Bond tent (temporary equity underweight at retirement). The bond tent approach involves deliberately holding a higher fixed-income allocation in the first five to ten years of retirement, then gradually shifting back toward equities as the highest-risk sequence period passes. For retirees who haven’t done this, it’s worth discussing whether repositioning makes sense given current valuations. Retirees curious about non-traditional fixed income alternatives may also want to review how private credit has entered the retail investor’s toolkit as a complement to traditional bonds.

Dynamic withdrawal / guardrails. Rather than a fixed dollar withdrawal each year, guardrails-based approaches — like those formalized by Guyton-Klinger — adjust spending when the portfolio declines beyond a threshold. Morningstar’s flexible guardrails research suggests this approach supports starting withdrawal rates as high as 5.2% at a 90% confidence level, specifically because the flexibility provides sequence-risk protection. The tradeoff is accepting variable income.

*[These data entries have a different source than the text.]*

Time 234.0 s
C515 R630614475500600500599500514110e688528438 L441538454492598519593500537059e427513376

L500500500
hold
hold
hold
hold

Bucket strategy mechanics. Michael Kitces has documented that bucket strategies and total return rebalancing produce functionally identical outcomes — “rebalancing itself is a tool to ensure that only the investments that are up are sold, and that the investments that are down are actually bought as well.” The psychological value of buckets (knowing near-term income isn’t touching equities) may be meaningful for some retirees even if the math is equivalent.

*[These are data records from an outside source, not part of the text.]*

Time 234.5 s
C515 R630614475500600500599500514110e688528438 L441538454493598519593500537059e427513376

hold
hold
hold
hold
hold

Social Security delay, if applicable. For retirees who haven’t yet claimed — or spouses who haven’t — every year of delay from 62 to 70 adds approximately 8% to the eventual monthly benefit. Delayed credits translate to a predictable, inflation-adjusted income increase — functioning as a longevity hedge that becomes more valuable precisely when markets are uncertain. This is individual and depends heavily on health, life expectancy, and current income needs.

Portfolio diversification into alternative assets. With traditional 60/40 portfolios under pressure, some retirees are examining whether assets like gold add meaningful sequence-risk buffering. The case for gold as a hedge — and its real limitations — is worth understanding before acting.

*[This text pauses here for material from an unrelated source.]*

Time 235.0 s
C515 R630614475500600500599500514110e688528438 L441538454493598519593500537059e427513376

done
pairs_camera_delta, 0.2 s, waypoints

The Bigger Picture: 4.1 Million People Are Working Through This

Peak 65 data from the Alliance for Lifetime Income shows approximately 4.1 million Americans turning 65 each year through 2027 — the largest wave of retirees in U.S. history. 52.5% of this cohort holds assets of $250,000 or less.

The median 401(k) balance for Americans 65 and older sits at $95,425 according to Vanguard’s 2025 data. Fidelity’s figures show an average 401(k) for Boomers at $249,300. Median versus average tells you something important: the distribution is heavily skewed. Many retirees in this cohort have meaningful Social Security and possibly pension income that functions as a sequence-risk buffer entirely separate from portfolio withdrawals. For them, the 2026 drawdown is an observation, not a crisis.

For others — those relying primarily on portfolio distributions with limited guaranteed income — the math is more consequential. The 2026 environment is drawing renewed attention to these dynamics precisely because the 2024–2025 cohort is so large and so recently transitioned from accumulation to distribution.

Sequence risk exposure varies enormously based on individual circumstances, and the response should be calibrated to those circumstances. A retiree with $2 million in a 60/40 portfolio and $3,500/month in Social Security occupies a structurally different position than one with $300,000 in an all-equity account and no pension. Same cohort. Completely different risk profile.

What the 2024–2025 retirement cohort shares is a structural fact of timing: they entered distribution after one of the strongest three-year equity runs in modern market history, and they’re now watching the first meaningful decline of their retirement years. The question every retiree in this cohort should be putting to their advisor isn’t whether a correction is happening. It’s whether their current withdrawal strategy accounts for the possibility that this one has further to run.